Pendant que Birdy, 9 ans, promène son perroquet dans des décors en se racontant des histoires, son beau-père, Dan, explique que cet après-midi confirme la créativité du jeune garçon qui s'est approprié l'outil en le détournant de son but original. Un vrai petit hacker, en somme. Stéphanie Lamy, secrétaire générale d'Internet sans frontière, est venue avec ses deux filles.

« À 12 ans, Eva consomme Internet. Mais là, elle participe à la création, elle contribue au réseau. Il faut attirer les filles car c'est créatif et rien ne devrait les retenir. »

Quant à Brenda, qui continue à virevolter entre les tables couvertes d'ordinateurs et les groupes affairés, elle est ravie de rapprocher parents et enfants autour de l'ordinateur, une « bonding experience », comme elle dit. Elle adore entendre les enfants dire qu'ils veulent améliorer les jeux auxquels ils jouent déjà.

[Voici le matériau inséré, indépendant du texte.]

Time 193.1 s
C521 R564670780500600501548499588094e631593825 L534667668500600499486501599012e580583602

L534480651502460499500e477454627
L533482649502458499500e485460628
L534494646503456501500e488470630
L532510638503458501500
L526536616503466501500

Samedi 17 heures. Trois heures se sont envolées. Personne n'a vu le temps passer. C'est l'heure de présenter son travail. Les uns après les autres, les jeunes prennent le micro et expliquent à la salle leur projet un chat qui gagne des points en mangeant des souris et en perd en se faisant attraper par des chauves-souris camouflées dans le décor, par exemple - pendant qu'un mentor en fait une démo sur grand écran.

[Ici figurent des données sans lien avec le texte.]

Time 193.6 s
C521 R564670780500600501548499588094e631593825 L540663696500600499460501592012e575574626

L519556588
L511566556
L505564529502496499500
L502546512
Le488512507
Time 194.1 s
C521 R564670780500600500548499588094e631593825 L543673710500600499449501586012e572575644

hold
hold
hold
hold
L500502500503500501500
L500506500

À la fin de son jeu, Zoë s'identifie noir sur blanc comme « lead programmer » et recueille un tonnerre d'applaudissements.

Pierre-Olivier Marec, un autre mentor dont la société Mobbles développe des jeux sur mobiles, est content :

« Quand j'étais petit, je voulais être inventeur. Je suis ingénieur et entrepreneur car je veux créer des produits pour apporter quelque chose aux autres. Avec les technologies, on est libre et on peut expérimenter. Les gamins ici aujourd'hui peuvent faire tout ce que font des ingénieurs Google. Le but, c'est qu'ils jouent avec le savoir pour se l'approprier, qu'ils aient envie de continuer chez eux. »

Nathanael Sorin-Richez, le permanent de Silicon Sentier qui a ouvert les portes de Numa à Brenda O'Connell, ne dit pas autre chose :

« C'est une formation croisée, c'est communautaire avec une réflexion sur les usages et la culture des nouvelles technologies. C'est pour cela qu'on a créé ce lieu. »

Prochain rendez-vous du CoderDojo le 22 février.